Awkward Robots Show How Tails Propelled First Land Walkers to New Heights

A 3D-printed bot designed to move like amphibious fish suggests that the first land animals needed tails to climb slippery slopes

800px-Mudskipper_Fish_(Periophthalmus_modestus)_(6747999577).jpg
A mudskipper clings to a rocky embankment. Wikimedia Commons

Today your dog makes use of his tail for wagging, pointing and chasing in a circle. But tails do far more than that: 360 million years ago, they helped the first land-walkers make the fateful evolutionary transition from water onto land. In a new study, researchers used stubby-tailed robots designed to move like amphibious “mudskipper” fish to show that the first land walkers may have used their tails to navigate treacherous shoreline conditions.

The findings, detailed in this week’s issue of the journal Science, could aid in the design of amphibious robots that can scamper efficiently across challenging surfaces such as sand that can flow around limbs and impede motion. (No telling what those nimble-footed robots might be used for, but it’s worth noting that the study was funded in part by the U.S. Army Research Office and the Army Research Laboratory.)

“Land is not just hard concrete or rocks. It can be composed of sandy and muddy loose terrain that flows upon contact, and moving across those kinds of materials is not trivial at all,” says study leader Daniel Goldman, a biophysicist at Georgia Tech who specializes in animal locomotion.

To gain more insights into the locomotion of early terrestrial vertebrates, or tetrapods, Goldman and his colleagues studied the movement of the African mudskipper, a small, amphibious fish that lives in tidal areas near shore and spends its time in both water and on sandy and muddy surfaces. Mudskippers use their nubby fins to stroll across land and are known to occasionally jump by thumping their tails.

The team’s observations revealed the mudskipper’s tail is only marginally useful for moving on flat surfaces—but becomes significantly more important when the creature has to propel itself up slippery inclines.

To better understand how the mudskipper was using its fins and tail in concert, the scientists used a 3D-printer to create a robot that mimics some of the creature’s key movements.

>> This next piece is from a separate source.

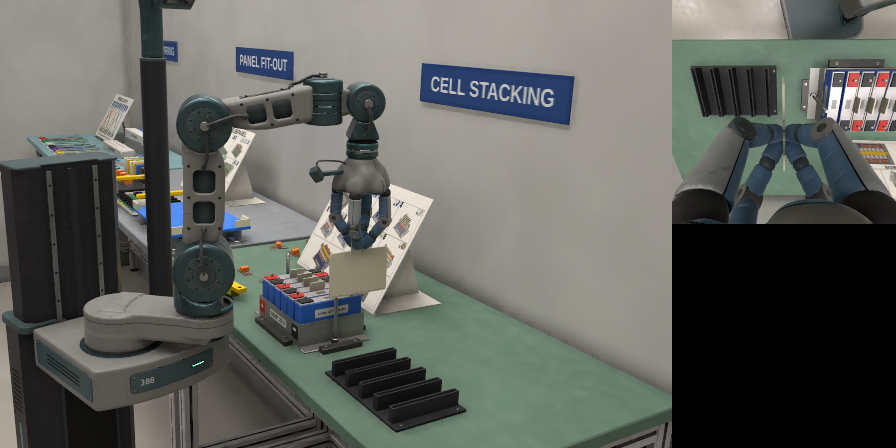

Most importantly, the “MuddyBot” can do a push-up and thrust its front limbs backward—a movement called “crutching”—and it can place its powerful tail at different angles on the ground relative to its limbs.

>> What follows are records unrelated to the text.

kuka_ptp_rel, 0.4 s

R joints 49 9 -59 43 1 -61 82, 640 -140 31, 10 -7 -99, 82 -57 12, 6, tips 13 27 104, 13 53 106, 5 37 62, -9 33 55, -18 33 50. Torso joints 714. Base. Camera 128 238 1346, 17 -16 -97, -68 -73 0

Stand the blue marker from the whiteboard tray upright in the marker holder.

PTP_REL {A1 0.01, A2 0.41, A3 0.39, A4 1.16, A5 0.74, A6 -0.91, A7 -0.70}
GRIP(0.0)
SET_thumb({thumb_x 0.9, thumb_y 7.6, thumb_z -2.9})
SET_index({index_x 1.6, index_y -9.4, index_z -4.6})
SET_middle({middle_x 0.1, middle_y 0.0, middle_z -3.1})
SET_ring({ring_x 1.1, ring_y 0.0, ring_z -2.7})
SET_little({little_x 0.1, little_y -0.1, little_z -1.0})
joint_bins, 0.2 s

“It’s not the most glamorous device,” Goldman says, “but it’s well-controlled. We’re using a robot to do science, and in this case, to talk about things that happened 360 million years ago.”

Awkward Robots Show How Tails Propelled First Land Walkers to New Heights
The robot has two limbs and a powerful tail, with motion provided by electric motors. (Rob Felt, Georgia Tech)

Like the mudskipper, the MuddyBot needed a kick from its tail to ascend a 20-degree sandy incline. The tail was also useful for anchorage, so the robot didn’t slide backwards down the slope.

“By looking at robots, we were able to pick apart some of the benefits of using tails in concert with limbs,” Goldman says. “For steeply inclined materials in particular, if you don’t use your tail, you get stranded pretty quick.”

The findings are an important step—no pun intended—toward understanding the mechanical principles of early tetrapod locomotion and the importance of tails in particular, says John Nyakatura, an evolutionary biologist at the Humboldt University of Berlin who was not involved in the study.

“For a long time, salamander locomotion was regarded as the most adequate model [for early tetrapod movement],” says Nyakatura, who wrote a related news article about the findings for Science. “Since salamanders do not use the tail in this fashion on challenging supports like steep, sandy inclines, nobody thought of the tail.”

Nyakatura also praised the team’s innovative methods. “What I like about this paper is that it draws from different research approaches: robotics, simulations, biomechanics of living fishes,” he says. “The use of simulation and robots in particular offers great possibilities to functional inferences in paleontology. These approaches allow (you) to systematically vary individual parameters. The whole ‘parameter space’ can be explored, including parameter combinations that can’t be observed in living animals.”

John Hutchinson, a professor of evolutionary biomechanics at the University of London, agreed. Moving from water to land “was a major transition in vertebrate evolution, and it set the stage for everything that happened on land in the vertebrate group ever since,” says Hutchinson, who was not involved in the research. “Nobody’s ever used robots to shed light on this area, so it’ll be interesting to see where it goes.”